В январе 1815 года поэт и журналист Владимир Измайлов начинает новый журнал “Музеум, или Журнал Европейских новостей”. Редактор обещает “сочинения русские, а также извлечения из лучших европейских журналов – ежемесячный в 150 страниц”. Владимир Измайлов (не путать с однофамильцем Александром, издателем “Цветника”, где в юности печатался Батюшков) – был сентименталистом. Он подражал Карамзину рьяно, но не слишком талантливо. В сатире “Парнасский адрес-календарь” Воейков аттестует его следующим образом: “Действительный явный галломан, чувствительный писатель 1-го класса, заведывает департаментом истерик”.
В первом номере измайловского “Музеума” будет напечатано послание “К Б-ву”, и это будет первое из двух посланий обожаемому поэту, которые напишет юный Александр Сергеевич. В конце публикации будет сноска, которую иногда опускают в современных изданиях А.С. Пушкина – к строке “Ты пал, и хладною косою / Едва скошенный, не увял!..” “Кому неизвестны воспоминания на 1807 год!” – пояснит Пушкин, и это будет отсылка к стихотворению “Воспоминание на 1807 год”, в котором Батюшков описывает сражение под Гейльсбергом и своё ранение.
Николай Карамзин
. Четверть всех мемуаров о 1812 годе будет написана всего за несколько лет по окончании войны. Те, кто имел хоть какое-то отношение к событиям, стремились утвердить своё значение в истории по горячим, что называется, следам. И не только генералы и адъютанты – обычные полевые офицеры. Показательно, что в пафосе победы всё чаще звучит упование на христианское всепрощение. Поэты чают эры милосердия, историки – больших государственных заказов. Не прочь посвятить себя новейшим событиям и Карамзин. “Я готов явиться на сцену со своей полушкою, – пишет он Дмитриеву, – и если буду жив, то непременно предложу усердное перо моё на описание французского нашествия; но мне нужны, любезный, сведения, без которых могу только врать…”Война только закончилась, сведений предостаточно; переписывать и перевирать историю начнут позже, когда воодушевление победой сменится борьбой личных интересов. Но готов ли император предоставить к сведениям доступ? Не лучше ли скрыть, запретить, засекретить? Чтобы, не дай Бог, не открылась обратная, неприглядная сторона, которая есть у любой войны? Эгоизм и честолюбие генералов, например – трусивших в решительный момент брать ответственность? Готовых ради личной выгоды жертвовать общим благом? Или малодушие самого императора? Который до 1813 года отсиживался в Петербурге? Без ответа на подобные вопросы невозможно ни осознать, ни описать историю. “Только врать…”
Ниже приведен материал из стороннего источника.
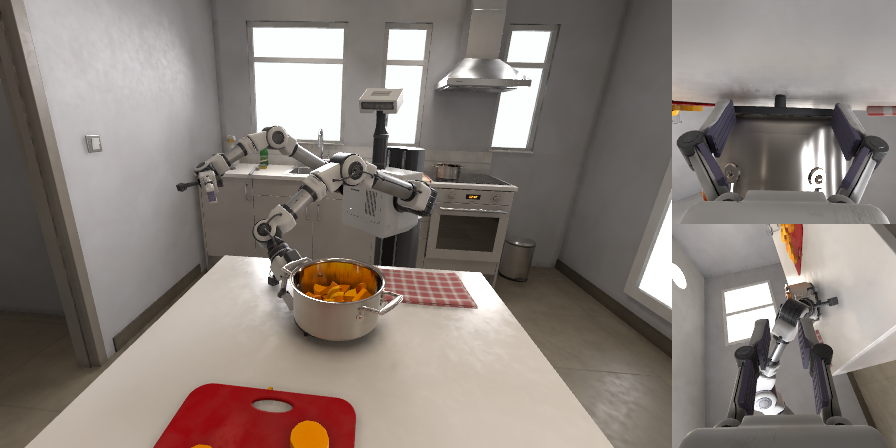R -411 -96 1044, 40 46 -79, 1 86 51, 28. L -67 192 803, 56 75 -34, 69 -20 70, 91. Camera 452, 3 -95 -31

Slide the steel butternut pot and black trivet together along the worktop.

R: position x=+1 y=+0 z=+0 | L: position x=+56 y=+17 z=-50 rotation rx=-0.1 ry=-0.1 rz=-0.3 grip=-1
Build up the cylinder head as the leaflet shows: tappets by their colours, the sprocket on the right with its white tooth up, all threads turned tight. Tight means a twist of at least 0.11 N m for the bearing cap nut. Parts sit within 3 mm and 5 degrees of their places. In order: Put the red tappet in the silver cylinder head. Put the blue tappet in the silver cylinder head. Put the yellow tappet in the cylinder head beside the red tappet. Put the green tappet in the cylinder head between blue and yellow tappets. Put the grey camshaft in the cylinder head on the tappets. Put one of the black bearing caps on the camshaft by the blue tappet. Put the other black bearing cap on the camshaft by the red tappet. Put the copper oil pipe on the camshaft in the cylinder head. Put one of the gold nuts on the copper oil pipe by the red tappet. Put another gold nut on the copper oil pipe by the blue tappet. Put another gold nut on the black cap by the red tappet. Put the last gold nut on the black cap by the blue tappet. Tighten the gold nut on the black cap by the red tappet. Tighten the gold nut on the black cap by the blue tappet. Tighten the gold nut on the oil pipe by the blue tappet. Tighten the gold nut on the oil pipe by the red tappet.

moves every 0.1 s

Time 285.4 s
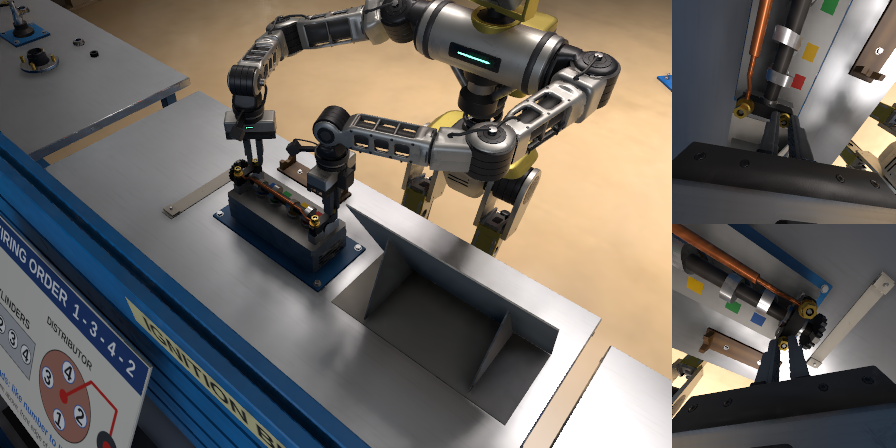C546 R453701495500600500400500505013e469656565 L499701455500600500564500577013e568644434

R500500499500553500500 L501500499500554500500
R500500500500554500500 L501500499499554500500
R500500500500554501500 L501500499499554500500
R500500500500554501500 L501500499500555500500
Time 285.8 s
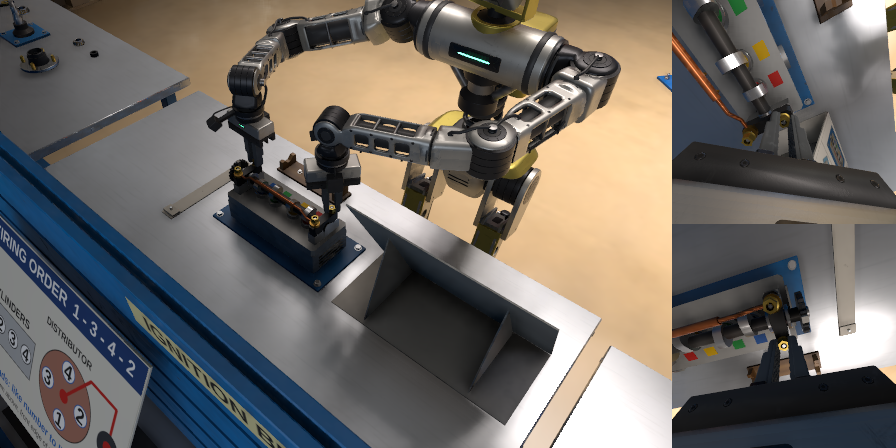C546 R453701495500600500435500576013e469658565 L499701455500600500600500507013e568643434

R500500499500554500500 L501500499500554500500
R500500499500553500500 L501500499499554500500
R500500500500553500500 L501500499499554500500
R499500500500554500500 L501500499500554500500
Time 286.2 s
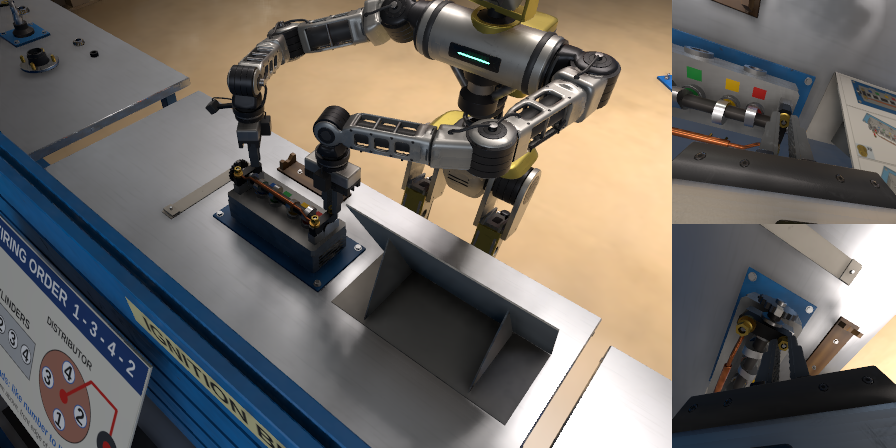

Семейство Карамзина вернулось в Москву на разорённое место и на первую зиму поселилось на Большой Дмитровке. Кров историку предложил Семён Селивановский – крупнейший независимый издатель, типограф и книжник. Семён Иоанникиевич жил на углу Дмитровки и Столешникова, там же находилась и его печатня. Через сто с лишним лет на этом месте построят здание Института марксизма-ленинизма, в чём усматривается ирония московского гения к месту: институт по изучению одной из самых лживых, кровавых, не терпящих свободы слова ортодоксий ХХ века был открыт там, где печатались книги свободно мыслящих авторов своего времени. В типографии, которая находилась во дворе дома, за трое суток до занятия Наполеоном Москвы были отпечатаны экземпляры ростопчиноского воззвания. У Ростопчина накануне входа французов в Москву жил Карамзин. История Москвы, повторимся, богата на подобные рифмы.
О том, что Карамзин планировал писать о войне 1812 года, мы знаем из рассказа Дмитрия Дашкова. “Главная цель автора есть вторжение французов в Россию и бегство их, – говорит он. – Но что же привело их к нам? И с какими целями, с какими надеждами? Для объяснения сего необходимо нужно начать с Французской революции и вкратце показать её последствия. Походы Суворова, Аустерлицкой, Фридландской, мир при Тильзите представлены глазам читателя в отдалении, как бы картины в волшебном фонаре. Но чем ближе к нашему времени, тем изображения становятся яснее, обширнее, подробнее. Сильно и красноречиво будет описание сей достопамятной кампании, если судить по жару, с каким Карамзин говорит об ней”.
Карамзин, однако, в нерешительности. Он по-прежнему работает над “Историей государства Российского” и зимой 1815 года как раз заканчивает “золотой век” Иоанна Грозного – царя периода реформ и волжских завоеваний. Говорить о таком Грозном легко и удобно, тем более что и родом Карамзин с тех, прирощенных Иоанном земель нижнего Поволжья (из Симбирска). Но дальше? Ужасы опричнины? Монарх-маньяк и убийца? Не бросит ли повествование о таком царе зловещую тень на Александра, восседающего на том же троне? Сейчас ли, когда Россия и мир буквально молятся на царя-освободителя, писать о страшных его предшественниках? Не будет ли это дерзостью по отношению к работодателю? Ведь заказ на “Историю” исходит от императора?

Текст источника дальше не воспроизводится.